I'd cut this down to 'Members of the janitorial staff are to listen to its stories while performing their duties.
Audio recording devices should be kept in its chamber in case it decides to boast of any more of its "history" or otherwise reveal any more information about itself.
This isn't clinical tone. Honestly you can probably delete this part.
SCP-4251-1 is to be kept in a furnished room along with its current host, SCP-4251-2. It is not to be allowed near anything sharp, or anything that can be used as a shield. It also should never be informed of any SCP that may resemble "a challenge" in any way without approval. Books and music are acceptable ways to keep it and its host entertained. Television is not advised in case of any attempts to replicate what it sees on television, as demonstrated after it watched X███: W██████ P███████ and attempted to replicate the stunts and battle cries performed within the show.
You can trim this down a lot, maybe something like "SCP-4251-1 is to be kept in a standard humanoid containment cell and to be allowed to visit the rest of the facility. No televisions are to be allowed in SCP-4251-1's cell to avoid it attempting to imitate what it sees on television". Or something. You don't need to mention keeping it away from other SCPs because that's implied since the Foundation wouldn't let it go near another Skip without permission anyway.
After reports of metallic noises in a home in ██████ France, local police had found its elderly resident deceased of natural causes and wearing an embellished suit of armor. The armor removed itself from the deceased man and began to try and latch itself onto the police officer, who escaped. It was sometime after that the Foundation was contacted and field personnel was sent in. It attempted to latch onto several of them but was captured using a decoy mannequin in a large metal crate. It was unable to control the mannequin, revealing that it needed a living host.
The Description part is my biggest issue with this skip. Usually the Description and Discovery of the SCP are split into two sections. You combined them for some reason. What you should do instead is. Set it up like:
Description: "Describe it here."
Discovery/Acquisition/Recovery1: "Explain how the Foundation first encountered it here.
After transports, SCP-4251-1 was put into an isolated chamber, and D-6531 was sent in to investigate the effects of the armor on a host.
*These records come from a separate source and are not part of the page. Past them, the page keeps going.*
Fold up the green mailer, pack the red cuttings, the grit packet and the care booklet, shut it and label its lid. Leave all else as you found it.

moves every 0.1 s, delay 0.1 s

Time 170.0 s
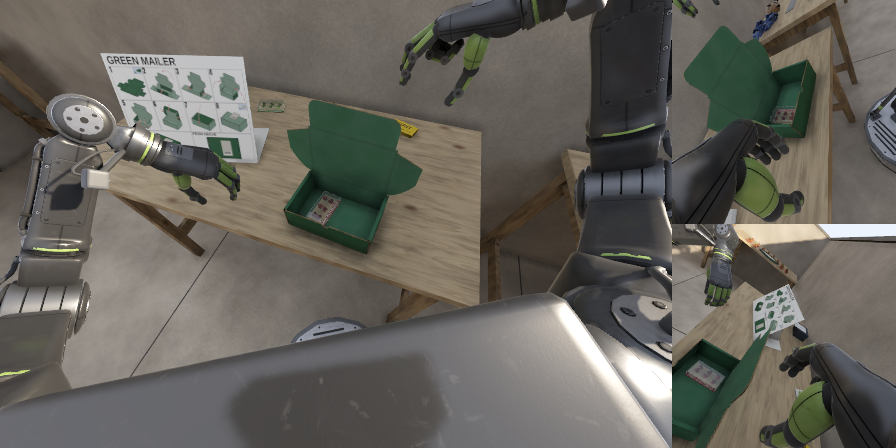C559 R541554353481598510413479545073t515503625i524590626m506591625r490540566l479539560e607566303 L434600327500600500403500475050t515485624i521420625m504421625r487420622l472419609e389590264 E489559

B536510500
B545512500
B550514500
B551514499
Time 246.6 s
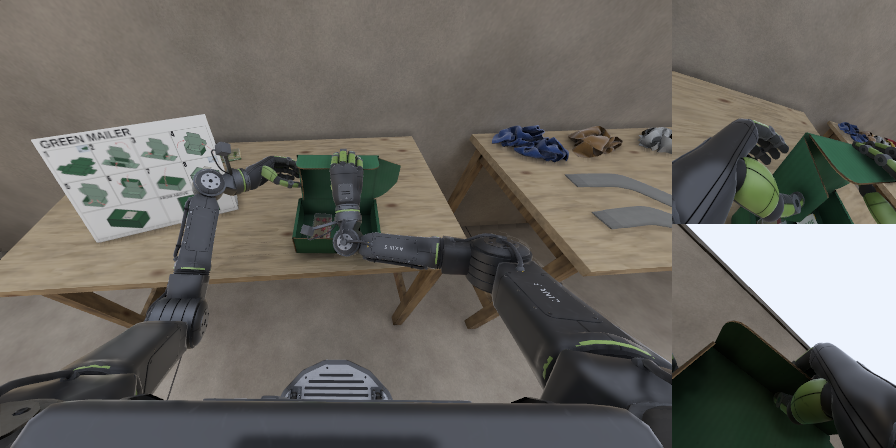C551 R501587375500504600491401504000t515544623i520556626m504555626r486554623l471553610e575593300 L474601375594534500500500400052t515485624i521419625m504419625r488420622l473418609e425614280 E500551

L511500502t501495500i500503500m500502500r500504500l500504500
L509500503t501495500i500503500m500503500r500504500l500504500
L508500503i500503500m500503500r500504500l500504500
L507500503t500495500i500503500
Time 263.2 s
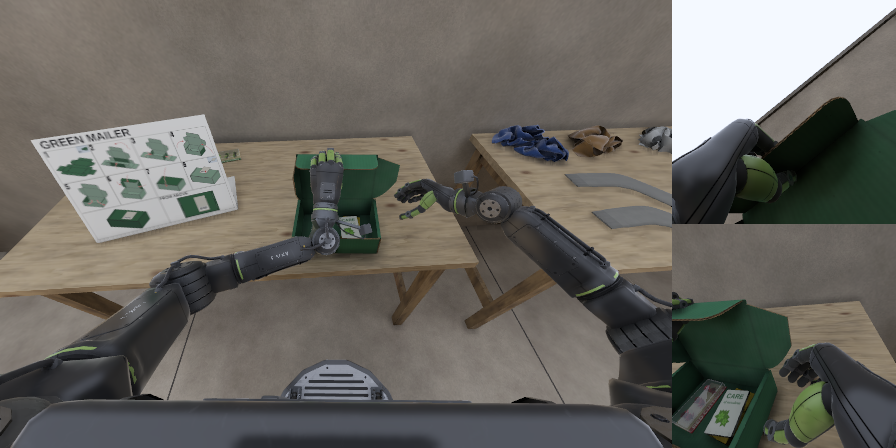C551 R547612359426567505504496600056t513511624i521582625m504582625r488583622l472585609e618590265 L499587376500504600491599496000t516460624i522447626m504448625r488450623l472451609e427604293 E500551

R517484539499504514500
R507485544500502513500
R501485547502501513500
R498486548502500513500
It proceeded to latch itself onto D-6531, at which point the armor could be heard vocalizing pleasure in finding "a suitable comrade" and then attempting to challenge security to battle, at which point a few guards were sent in to restrain it. After approximately eight minutes, the suit conceded a "draw", claiming it did so to prevent its host from being further damaged, insisting it could still have defeated Security Personnel, prompting disapproving groans from D-6531.
Why was a D-class sent to investigate?
SCP-4251-1 has given multiple backstories, including… and finally,
This part is pretty good, but maybe move it to earlier in the article (as in before the Discovery section).
Interviewer: Dr. █████
Interviewee: SCP-4251-1
You should Bold the researcher and SCP's names.
Other then that one big thing is that you need to work on making the tone of the story more clinical. As one example:
Mentioning this offended SCP-4251-1 greatly, putting it into a depression, and it was days before we could convince it to talk to Dr. █████, at which point it seemed to have forgotten the incident altogether.
Should be changed to something like: "Mentioning this offended SCP-4251-1 causing it to display symptoms of depression. It refused to talk to any Researchers until several days later when it was convinced to speak with Dr. BLACKBOX" or something.
You can read more on clinical tone here.
Anyway, in conclusion I would like to say something. I really, really hope this SCP becomes a mainlist skip. Because while there are issues in your draft the story itself a very much enjoyed. Good luck!
As a final note you can find more reviewers to help you with this here.
Sorry to revive this again, but while adding revisions, I added some dark stuff. Do you think it's out of place? Or too much?